For high-level positions, take a prospective candidate out to lunch to see how they behave in a social setting and how they would represent your firm socially.
How Can I Attract the Right Candidates?
Be sure your firm is a place where the top talent wants to work. Top talent seeks opportunity, a place to learn and grow. Top talent wants a culture that makes work enjoyable and allows them to feel good about what they do.
Build a culture in your firm of openness, equity and opportunity. Incentivize creativity and be open to it. Ensure your leaders recognize their team’s accomplishments.
Beyond your culture, make sure you have a compensation and benefits package that helps you attract and retain top talent. Make sure your salaries are on par or above industry standards. Make sure your benefits packages are competitive and that they are tailored to what your employees want.
Which Qualities Should I Seek?
Always hire to your company culture. Most work-related skills can be taught but a person’s personality can only change so much through sheer will. Create a brand that represents your core principals and competencies. These are characteristics you want every employee to exemplify—a willingness to learn, a strong work ethic, a positive friendly attitude and strong communication skills.
If a candidate has traits that match your culture, they will be driven and willing to learn what they need, so they can be successful in their role and will be thankful and motivated by the opportunity to prove themselves. The ideal candidate offers both the personality traits and the subject-matter expertise/experience that you want.
If you find yourself forced to pick between candidates who have only one or the other, go with the candidate who will best add to your company culture. In the long run, you won’t regret it.
Why Is Hiring Great People Hard to Do?
Unfortunately, the average small business owner is often too busy to devote enough time to hiring. Their focus is on sales or the execution of operations to deliver on sales, or on smoothing over some public relations snafu. The fact of the matter is talent acquisition should be the No. 1 priority of a small-business owner, with sales a very close (almost tied) second.
For small businesses, it is often hard to find top talent because the firm does not have strong branding or has a limited reach. Often you hire the “best candidate you’ve seen” even though they are not a perfect fit; they are just the best you have seen so far, and you needed to hire someone two weeks ago.
To ensure you get the most qualified candidates, you need to continue to develop your employer branding on your website and job websites such as LinkedIn and Indeed.
Top talent wants to work for a firm they believe in, can stand behind and can offer them growth opportunities. This starts at the top. Your company must reward innovative, proactive thinkers and doers.
What Do I Do First?
Prioritize talent acquisition work in your week, carve out a few hours for it and dedicate yourself to it. Start by creating or updating your firm’s talent strategy. Identify your core values, develop consistent employer branding across your job advertising platforms and develop your process.

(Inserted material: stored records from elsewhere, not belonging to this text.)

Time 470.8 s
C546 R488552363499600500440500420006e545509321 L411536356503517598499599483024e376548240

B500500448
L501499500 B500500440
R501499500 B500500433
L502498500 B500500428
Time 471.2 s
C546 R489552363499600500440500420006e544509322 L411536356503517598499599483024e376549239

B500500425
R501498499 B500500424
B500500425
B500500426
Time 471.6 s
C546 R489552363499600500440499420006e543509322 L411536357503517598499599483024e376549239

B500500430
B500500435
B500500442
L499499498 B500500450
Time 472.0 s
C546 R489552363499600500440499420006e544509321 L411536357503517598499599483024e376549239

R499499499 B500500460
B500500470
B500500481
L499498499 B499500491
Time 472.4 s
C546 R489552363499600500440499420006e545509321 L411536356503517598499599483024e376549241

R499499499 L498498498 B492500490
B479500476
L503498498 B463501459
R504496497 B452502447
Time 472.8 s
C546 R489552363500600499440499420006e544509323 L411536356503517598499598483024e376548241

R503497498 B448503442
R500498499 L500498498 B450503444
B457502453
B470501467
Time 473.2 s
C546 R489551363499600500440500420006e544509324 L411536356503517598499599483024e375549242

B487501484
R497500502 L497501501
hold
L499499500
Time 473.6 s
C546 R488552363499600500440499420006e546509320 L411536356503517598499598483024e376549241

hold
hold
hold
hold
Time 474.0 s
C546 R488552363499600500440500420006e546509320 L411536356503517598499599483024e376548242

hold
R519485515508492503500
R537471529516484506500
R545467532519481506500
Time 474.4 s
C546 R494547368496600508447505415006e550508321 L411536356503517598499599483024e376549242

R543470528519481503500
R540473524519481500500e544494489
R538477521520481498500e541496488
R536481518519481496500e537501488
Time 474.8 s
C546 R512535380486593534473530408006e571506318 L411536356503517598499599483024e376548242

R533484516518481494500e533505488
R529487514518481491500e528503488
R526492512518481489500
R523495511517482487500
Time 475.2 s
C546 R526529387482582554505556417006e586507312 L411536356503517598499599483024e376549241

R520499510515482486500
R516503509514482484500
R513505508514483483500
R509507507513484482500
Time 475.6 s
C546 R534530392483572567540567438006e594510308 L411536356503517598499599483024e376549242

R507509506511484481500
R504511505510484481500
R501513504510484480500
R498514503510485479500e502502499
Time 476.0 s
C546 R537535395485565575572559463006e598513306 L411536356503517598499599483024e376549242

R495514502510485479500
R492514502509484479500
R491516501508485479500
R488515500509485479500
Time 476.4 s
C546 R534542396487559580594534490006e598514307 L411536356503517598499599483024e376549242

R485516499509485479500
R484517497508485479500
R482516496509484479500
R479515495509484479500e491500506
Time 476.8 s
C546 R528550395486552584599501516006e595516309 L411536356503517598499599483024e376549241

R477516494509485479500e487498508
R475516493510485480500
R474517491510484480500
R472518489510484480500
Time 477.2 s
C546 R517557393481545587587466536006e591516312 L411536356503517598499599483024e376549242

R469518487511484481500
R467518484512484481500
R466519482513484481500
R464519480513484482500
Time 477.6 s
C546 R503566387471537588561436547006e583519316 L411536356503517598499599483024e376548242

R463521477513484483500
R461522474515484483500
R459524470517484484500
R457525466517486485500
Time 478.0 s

From there, get the word out. Early on, you will likely get your best candidates from word of mouth because they have already been somewhat vetted by your network for cultural fit. Keep culture as a focus in your interview process and sell the opportunities for growth at your firm.
Throughout this process ask yourself, “Is this the right person to have on the bus? Is this the right seat for them?” If you can answer yes to both questions, then you know what to do. QR
Christopher K. Landis, AIA, owns Landis Construction in Washington, D.C. He brings 30 years of remodeling design, construction and management experience to this series of columns for the magazine. You can reach him at email@example.com.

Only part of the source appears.